Nesse sentido, Thais Mattalo, Fernando Munhoz e Paulo Figueiredo destacam a importância, da parte das empresas, de fazer um planejamento tributário eficaz. “Essa é uma ferramenta vital para as empresas que desejam minimizar os efeitos financeiros da revogação do Perse. Por meio de uma análise minuciosa de suas obrigações fiscais e da identificação de oportunidades de otimização, as empresas podem elaborar estratégias que ajudem a reduzir a carga tributária e a melhorar sua saúde financeira”, complementa Fernando.

O pré e o pós-Perse

O Programa Emergencial de Retomada do Setor de Eventos (Perse) foi uma iniciativa do governo brasileiro, lançada em 2022, com a finalidade de apoiar um setor de eventos fortemente afetado pela pandemia de Covid-19. Instituído pela Lei nº 14.148/2021, o programa oferecia auxílio financeiro, incentivos fiscais e outras formas de suporte para a recuperação econômica de empresas e profissionais da área. Dentre os benefícios, destacava-se a isenção de Imposto sobre a Renda da Pessoa Jurídica (IRPJ), Contribuição Social sobre o Lucro Líquido (CSLL), contribuição ao Programa de Integração Social (PIS) e Contribuição para Financiamento da Seguridade Social (Cofins) por um período de 60 meses, com término previsto para 2027.

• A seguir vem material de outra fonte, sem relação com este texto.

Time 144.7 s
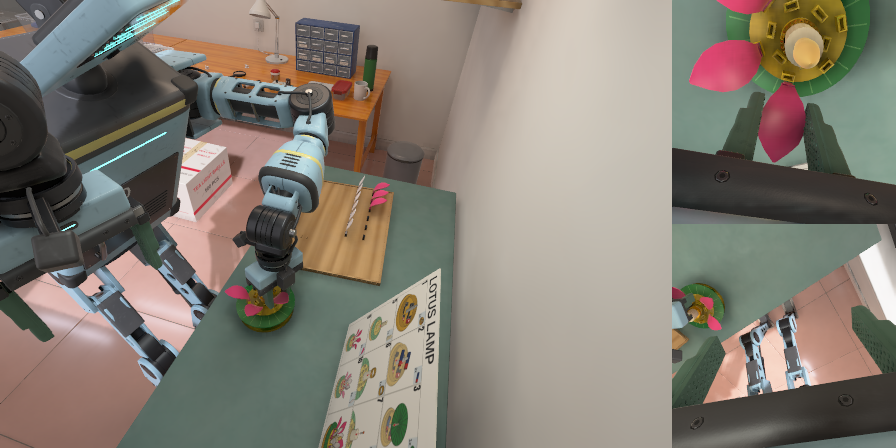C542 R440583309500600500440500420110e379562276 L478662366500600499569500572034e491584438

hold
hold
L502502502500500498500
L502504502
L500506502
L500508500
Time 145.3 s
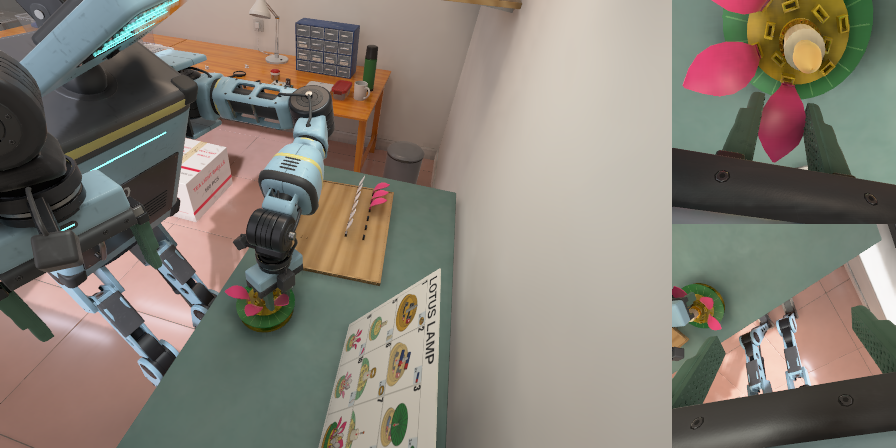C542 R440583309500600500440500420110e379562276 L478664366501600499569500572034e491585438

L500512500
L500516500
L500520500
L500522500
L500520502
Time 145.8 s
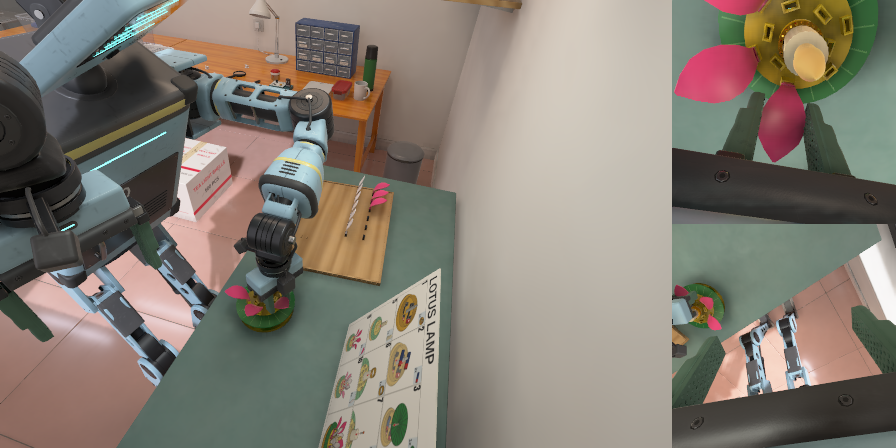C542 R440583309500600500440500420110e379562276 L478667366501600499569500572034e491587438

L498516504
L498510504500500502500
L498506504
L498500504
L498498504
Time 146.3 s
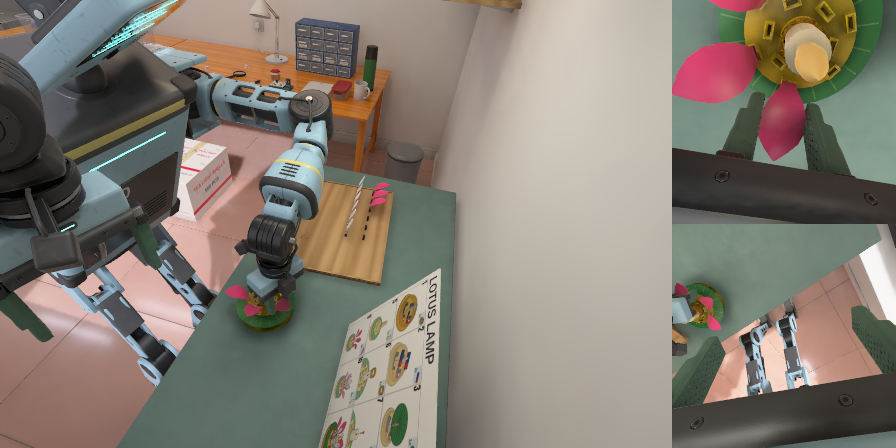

Entretanto, em 2024, a publicação da Lei nº 14.859/2024 introduziu uma nova diretriz, estabelecendo que, apesar da isenção ser garantida por 60 meses, o benefício poderia ser revogado antecipadamente caso os contribuintes, ao usufruírem da isenção, gerassem uma “renúncia” fiscal de R$ 15 bilhões. Se esse teto fosse atingido, a isenção seria cancelada. A interrupção súbita do programa, que extinguiu o benefício fiscal a partir de abril de 2025, confirmada em 24 de março de 2025, por meio do Ato Declaratório Executivo RFB nº 2/2025 publicado pela Receita Federal, tem levantado diversas questões jurídicas.

O que fazer?

Agora, com o fim do Perse, Fernando Haddad destacou que a Receita Federal fará uma auditoria rigorosa. A ideia é garantir a transparência dos dados apresentados e a correção dos valores pagos. “Dessa forma, é crucial que as empresas mantenham registros precisos e organizados de suas atividades financeiras e tributárias, o que facilitará o processo de auditoria e assegurará a conformidade com as normas legais”, reforça Thais Matallo.

“A transparência e a cooperação com a Receita Federal serão fundamentais para evitar problemas futuros e garantir que os direitos das empresas sejam respeitados, enquanto elas cumprem corretamente suas obrigações fiscais no pós-Perse”, finaliza.